How ROVR works or how the machine actually looks like is not known, but if you are heading to the 2017 FutureFarm Expo in Pendleton, happening on August 15-17, you will be treated its first public demonstration. The project ROVR team have, up to this point, developed a fully mobile concept demonstrator at their Pendleton, Oregon R&D lab, at the company’s reattach outpost at the Pendleton UAS Test Range. Digital Harvest, btw, is also the only private company operating the Yamaha RMax unmanned aerial crop sprayer in the U.S.
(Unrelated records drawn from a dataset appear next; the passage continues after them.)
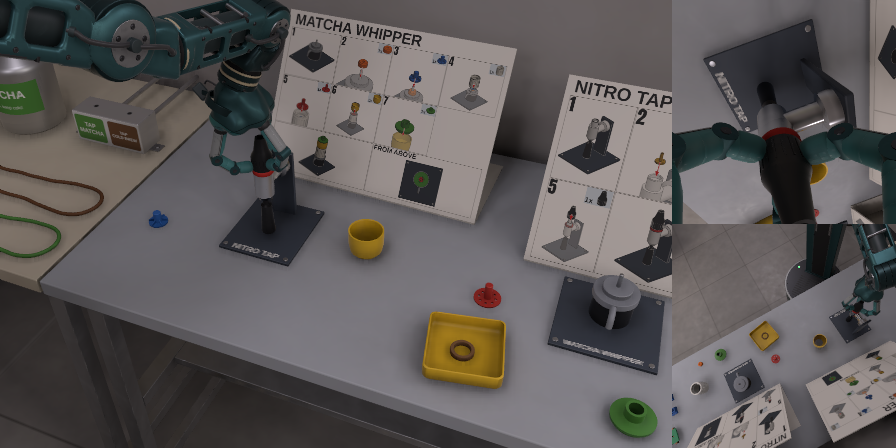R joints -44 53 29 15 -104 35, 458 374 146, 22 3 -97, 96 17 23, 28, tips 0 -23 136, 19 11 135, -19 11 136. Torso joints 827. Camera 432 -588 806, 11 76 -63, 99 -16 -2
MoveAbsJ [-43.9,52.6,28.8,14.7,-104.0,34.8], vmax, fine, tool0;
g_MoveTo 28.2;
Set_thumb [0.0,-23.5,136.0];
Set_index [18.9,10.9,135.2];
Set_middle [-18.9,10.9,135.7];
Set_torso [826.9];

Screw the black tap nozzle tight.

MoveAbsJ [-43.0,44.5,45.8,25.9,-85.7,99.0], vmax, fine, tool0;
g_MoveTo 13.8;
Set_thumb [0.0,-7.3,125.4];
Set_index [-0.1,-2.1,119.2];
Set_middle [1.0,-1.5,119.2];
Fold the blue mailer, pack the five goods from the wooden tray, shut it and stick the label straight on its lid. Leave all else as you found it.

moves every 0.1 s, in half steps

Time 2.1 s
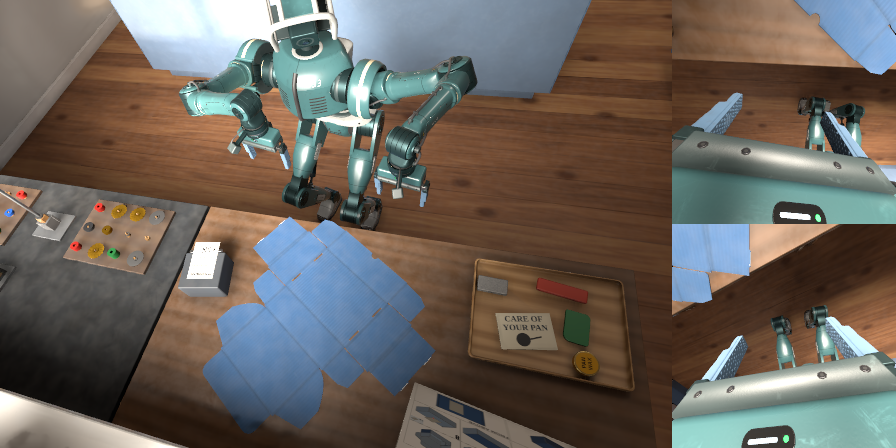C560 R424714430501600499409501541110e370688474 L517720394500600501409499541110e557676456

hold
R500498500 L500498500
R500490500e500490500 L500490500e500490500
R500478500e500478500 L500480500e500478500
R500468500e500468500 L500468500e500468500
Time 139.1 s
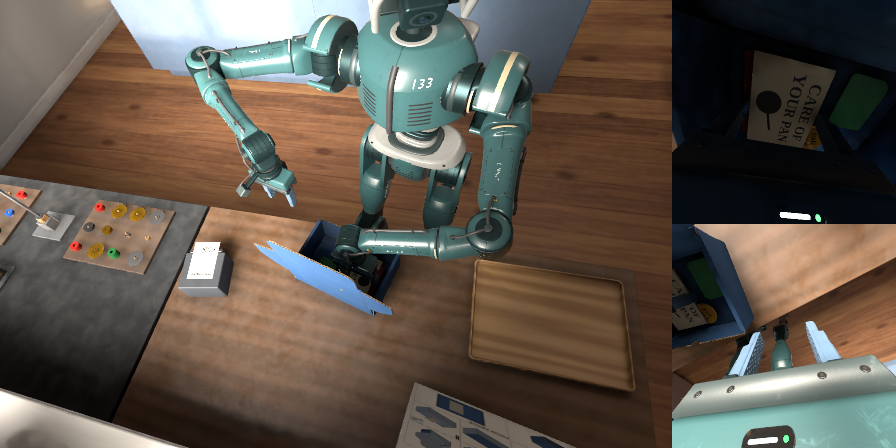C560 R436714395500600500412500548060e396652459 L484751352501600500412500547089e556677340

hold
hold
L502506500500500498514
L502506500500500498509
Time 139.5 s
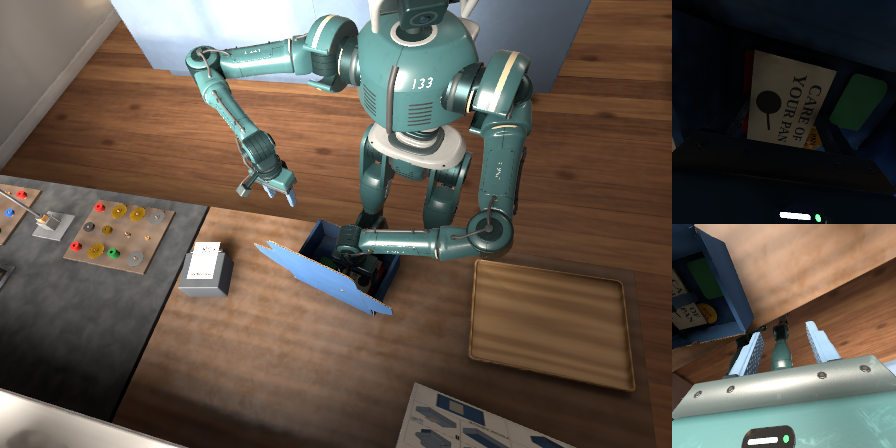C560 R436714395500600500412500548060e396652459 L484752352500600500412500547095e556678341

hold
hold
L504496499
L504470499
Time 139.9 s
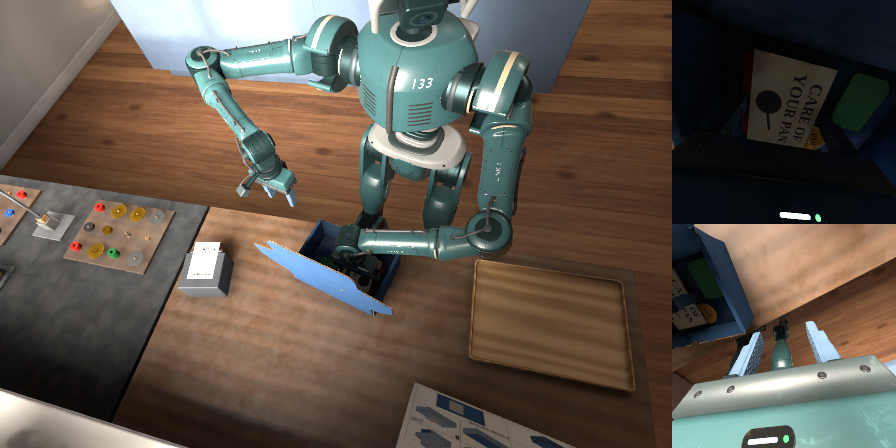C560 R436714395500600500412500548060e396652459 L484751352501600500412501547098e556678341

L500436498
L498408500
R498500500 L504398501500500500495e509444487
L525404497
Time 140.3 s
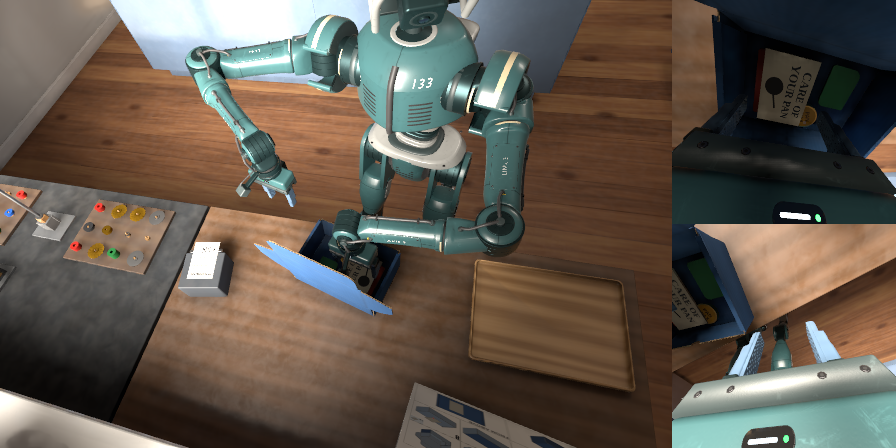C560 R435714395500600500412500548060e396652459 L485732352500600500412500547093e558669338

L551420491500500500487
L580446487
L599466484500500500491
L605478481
Speaking of which, Yamaha RMAX/Fazer autopilot system flight demo pilot, Hideki Shibata, along with George Kellerman of Yamaha Motor Ventures & Lab are among the many key presenters at the FutureFarm Expo and so, if you are interested in all-thing tech in agriculture, FutureFarm Expo is the forum you want to be in. And no, the future of farming is not only about aerial sprayers and autonomous tractors. It is so much more. Expect to be wowed by other innovative tech like beyond line-of-sight crop imaging and managing cattle from the sky too.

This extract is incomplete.